The Triumph Twenty-One hit the streets in 1957 and it’s not remotely the same as the slightly-modified 1950 Triumph Thunderbird 6T that Marlon Brando rode in the classic 1953 movie The Wild Ones. I don’t know if Brando would have appeared as tough as he did while riding a skirted motorcycle. Although, Triumph did offer one on the Thunderbird beginning in 1960. Enough of that, back to this Twenty-One. The company made the Twenty-One until 1966 and the styled/bathtub/mudguard – whatever you want to call it – bodywork was meant to keep both ride and bike clean, or cleaner than an open-wheel bike would.

Triumph made the 350 cc model known as the 3TA as this one is and they also made a 5TA, a 500 cc version, the Speed Twin. One of you will know (Geo?) where the name Twenty-One came from. I’ve found differing viewpoints about that, from either its 350 cc engine equating to 21 cubic inches or it was the 21st anniversary of Triumph Engineering. Or, maybe both? You can see that this bike needs a little help and some polishing. I think it’s cool as it looks now and I’d concentrate on making it drop-dead reliable (isn’t that an oxymoron?) and riding it as it looks now. But, there’s something to be said for a gorgeous, restored, styled bike, too. There should be a tank rack which I think may be missing, the seller mentions that there are a few pieces missing.

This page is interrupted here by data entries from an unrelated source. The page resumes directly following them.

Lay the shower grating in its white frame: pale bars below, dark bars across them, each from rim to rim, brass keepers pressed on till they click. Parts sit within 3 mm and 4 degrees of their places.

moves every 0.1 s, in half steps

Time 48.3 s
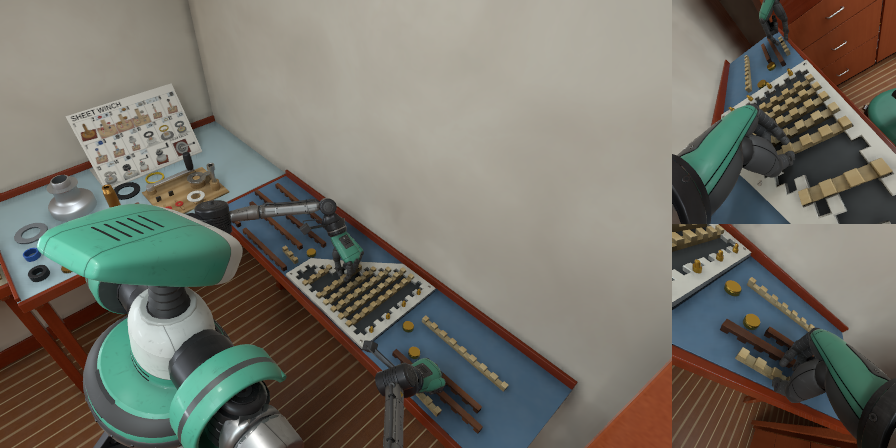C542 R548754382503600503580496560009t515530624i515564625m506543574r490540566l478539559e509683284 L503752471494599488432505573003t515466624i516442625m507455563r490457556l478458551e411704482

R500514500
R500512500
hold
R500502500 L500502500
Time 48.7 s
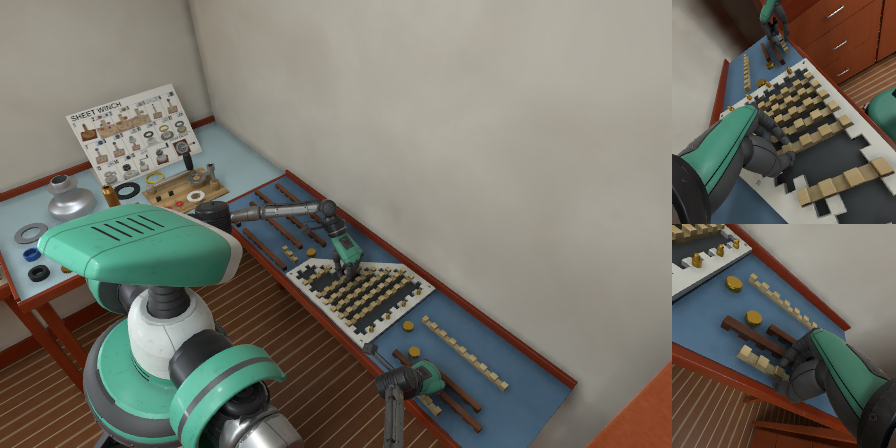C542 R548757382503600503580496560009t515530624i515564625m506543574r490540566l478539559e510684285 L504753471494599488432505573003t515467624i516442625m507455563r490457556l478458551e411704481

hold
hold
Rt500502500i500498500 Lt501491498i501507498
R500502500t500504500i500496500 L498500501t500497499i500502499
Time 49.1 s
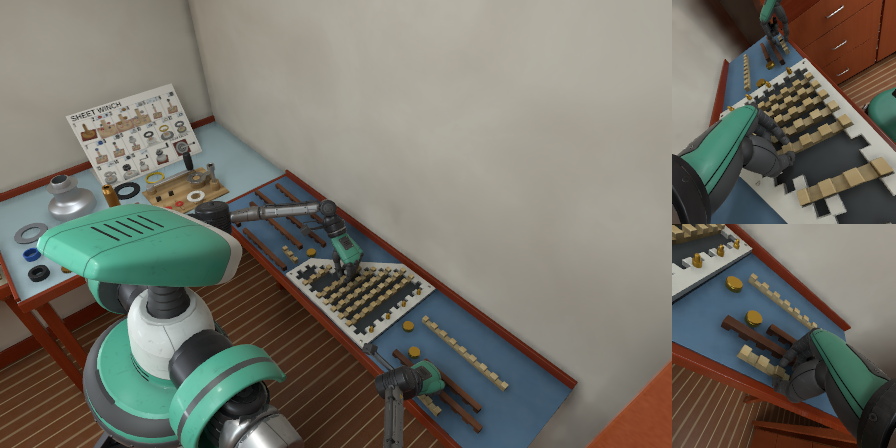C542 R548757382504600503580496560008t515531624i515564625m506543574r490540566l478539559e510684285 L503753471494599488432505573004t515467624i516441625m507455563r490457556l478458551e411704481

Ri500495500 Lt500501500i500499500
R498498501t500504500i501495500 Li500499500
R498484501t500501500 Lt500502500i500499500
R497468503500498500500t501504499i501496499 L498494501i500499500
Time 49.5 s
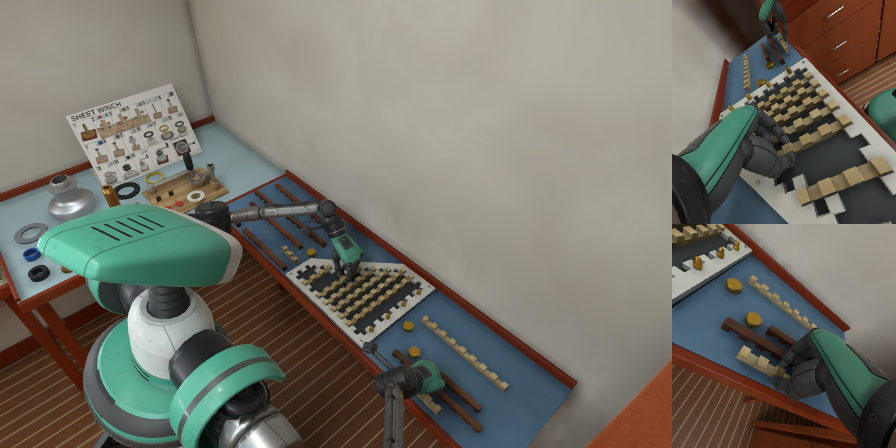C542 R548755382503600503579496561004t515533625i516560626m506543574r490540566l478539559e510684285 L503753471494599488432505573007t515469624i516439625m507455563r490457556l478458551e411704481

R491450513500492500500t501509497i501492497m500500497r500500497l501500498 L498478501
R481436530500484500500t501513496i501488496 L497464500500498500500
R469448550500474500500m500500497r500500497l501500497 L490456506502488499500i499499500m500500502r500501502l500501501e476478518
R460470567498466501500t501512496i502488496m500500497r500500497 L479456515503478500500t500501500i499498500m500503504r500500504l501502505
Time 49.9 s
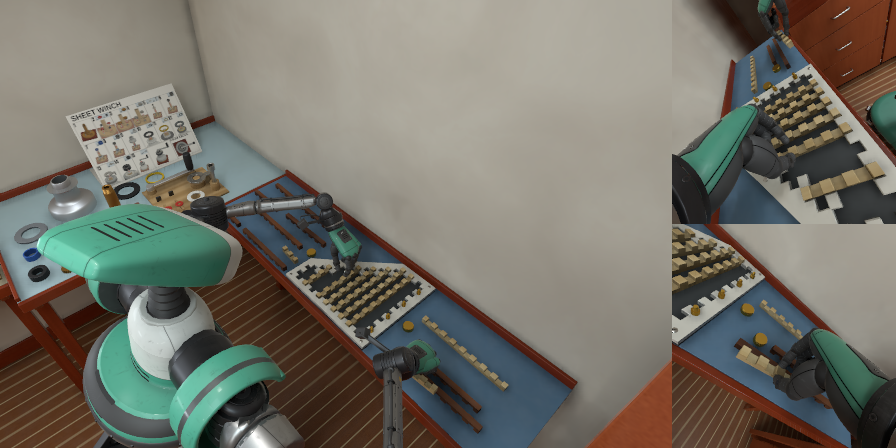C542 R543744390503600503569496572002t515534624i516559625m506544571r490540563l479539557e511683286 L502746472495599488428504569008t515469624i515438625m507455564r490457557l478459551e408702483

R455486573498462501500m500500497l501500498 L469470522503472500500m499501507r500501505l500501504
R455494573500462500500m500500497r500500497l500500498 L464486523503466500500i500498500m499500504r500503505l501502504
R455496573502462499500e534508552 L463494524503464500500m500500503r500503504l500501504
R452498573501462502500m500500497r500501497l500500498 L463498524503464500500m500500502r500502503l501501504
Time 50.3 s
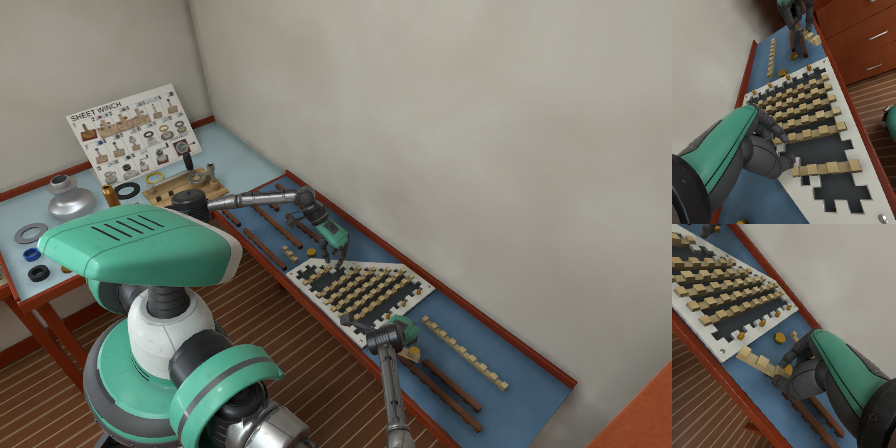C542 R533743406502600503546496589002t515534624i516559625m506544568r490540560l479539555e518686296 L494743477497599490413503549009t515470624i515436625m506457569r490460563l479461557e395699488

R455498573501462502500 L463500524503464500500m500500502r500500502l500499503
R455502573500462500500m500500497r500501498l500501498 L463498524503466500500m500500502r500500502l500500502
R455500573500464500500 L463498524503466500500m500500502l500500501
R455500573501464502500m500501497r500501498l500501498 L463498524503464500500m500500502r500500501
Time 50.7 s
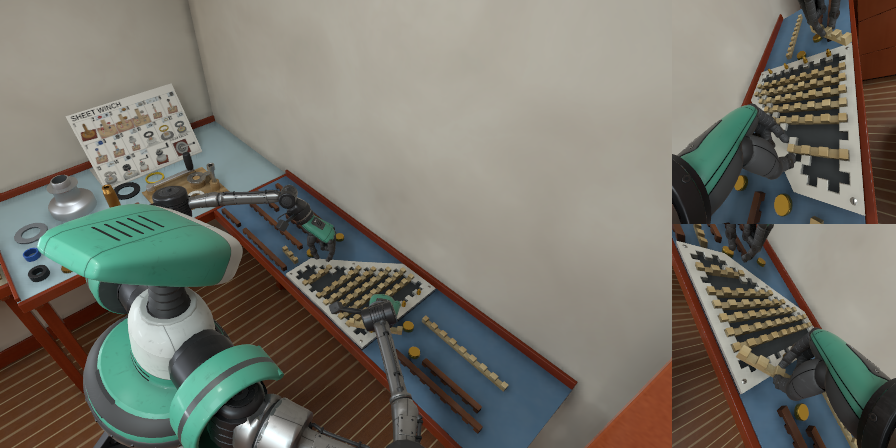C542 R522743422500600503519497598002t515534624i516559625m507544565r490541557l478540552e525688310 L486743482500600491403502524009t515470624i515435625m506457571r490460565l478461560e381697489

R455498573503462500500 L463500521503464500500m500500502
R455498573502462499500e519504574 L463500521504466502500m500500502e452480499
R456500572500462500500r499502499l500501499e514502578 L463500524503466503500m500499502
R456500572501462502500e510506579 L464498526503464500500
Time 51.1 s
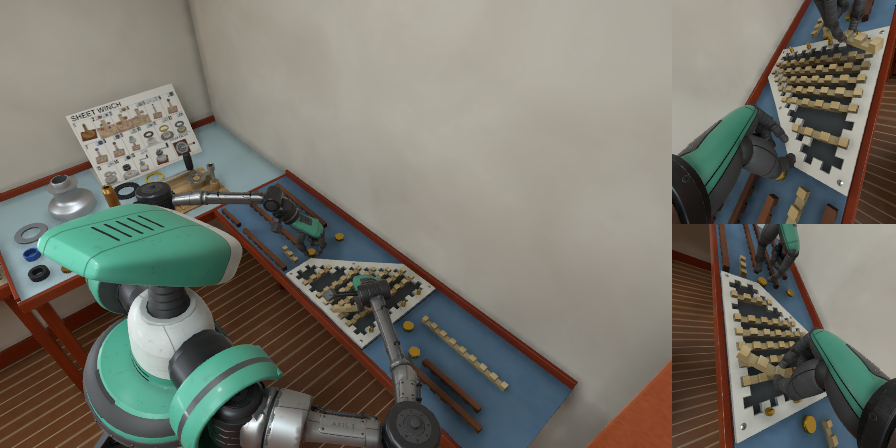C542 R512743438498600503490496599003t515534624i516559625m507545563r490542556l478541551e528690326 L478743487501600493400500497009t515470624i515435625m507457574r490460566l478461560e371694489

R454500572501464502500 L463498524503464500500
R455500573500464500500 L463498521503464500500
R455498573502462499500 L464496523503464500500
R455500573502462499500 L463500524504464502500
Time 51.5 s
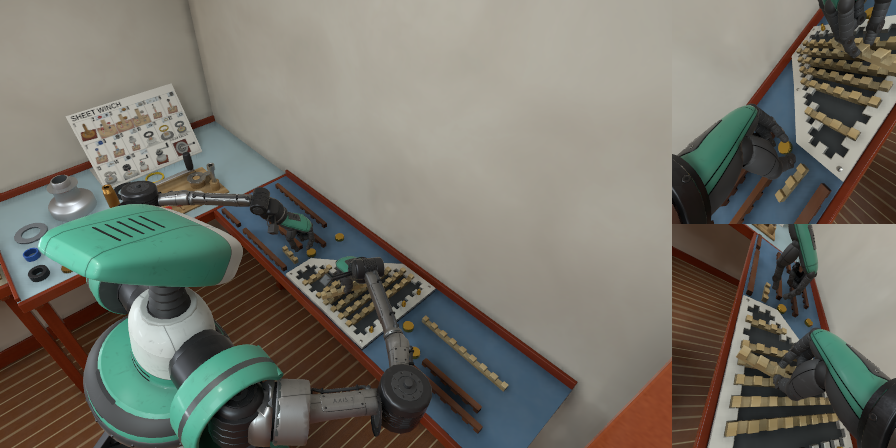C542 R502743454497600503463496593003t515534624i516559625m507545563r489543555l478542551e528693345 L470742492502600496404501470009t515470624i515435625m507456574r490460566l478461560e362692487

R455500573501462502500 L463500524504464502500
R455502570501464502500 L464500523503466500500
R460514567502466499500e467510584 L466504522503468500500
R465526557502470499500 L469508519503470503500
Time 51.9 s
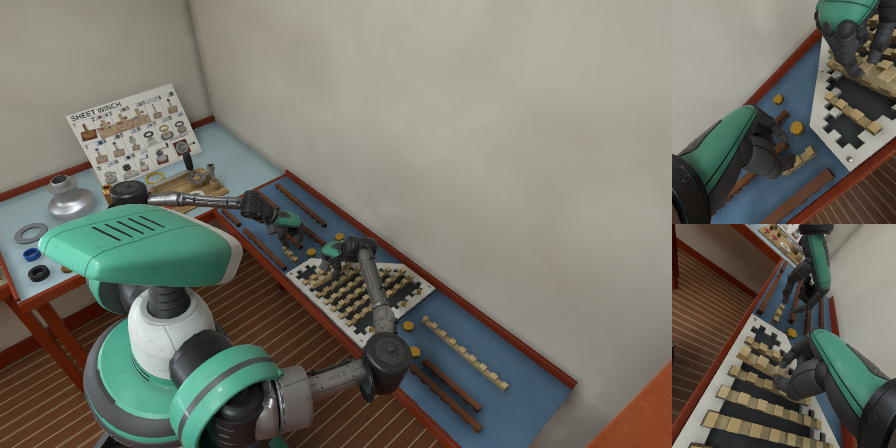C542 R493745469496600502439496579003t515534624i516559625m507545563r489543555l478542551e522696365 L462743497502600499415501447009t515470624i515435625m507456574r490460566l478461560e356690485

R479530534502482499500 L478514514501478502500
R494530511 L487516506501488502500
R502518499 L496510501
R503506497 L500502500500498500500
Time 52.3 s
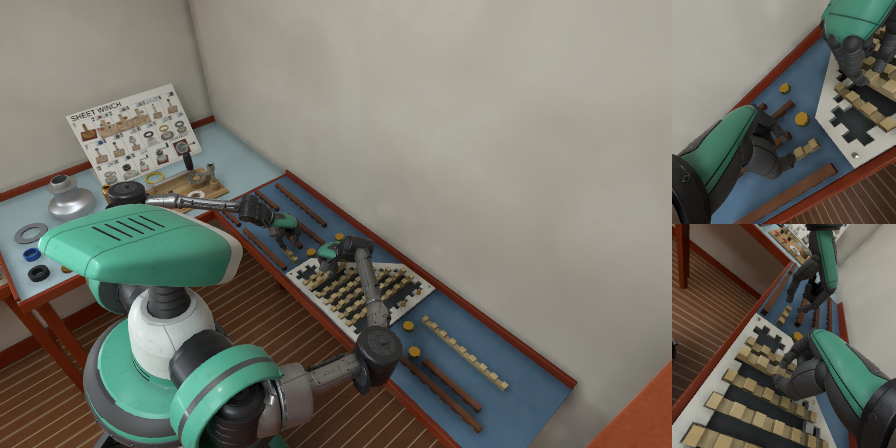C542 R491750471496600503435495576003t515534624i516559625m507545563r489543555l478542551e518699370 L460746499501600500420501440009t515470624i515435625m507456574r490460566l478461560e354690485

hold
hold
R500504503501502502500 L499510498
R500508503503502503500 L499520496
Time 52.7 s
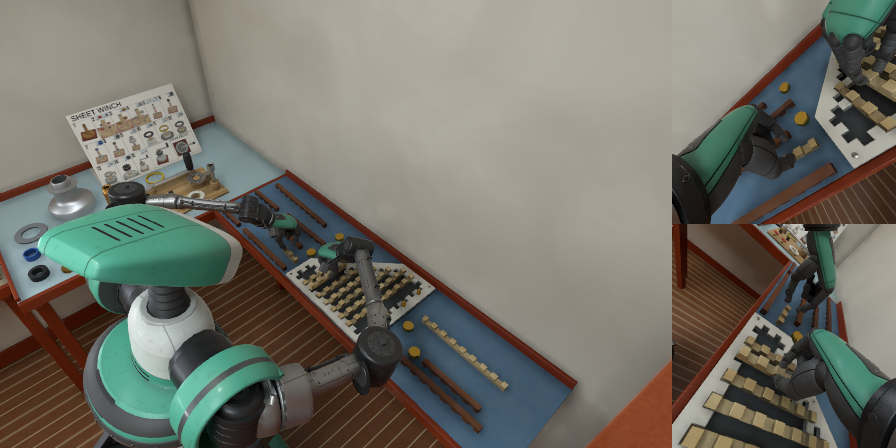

As I mentioned more than once, the engine is a 349 cc twin-cylinder and it would have had about 20 horsepower. The sad part is that the seller says it’s seized. Frankly, I’m surprised at the bid price for a bike in this condition with a seized engine, but it is 2021 after all, a year when some vehicles are literally off the charts, ones that we never thought would be so valuable, so anything is possible these days. Hagerty is at $4,200 for a #4 fair condition bike and with a seized engine this isn’t a #4 bike. Have any of you owned a styled/bathtub bike?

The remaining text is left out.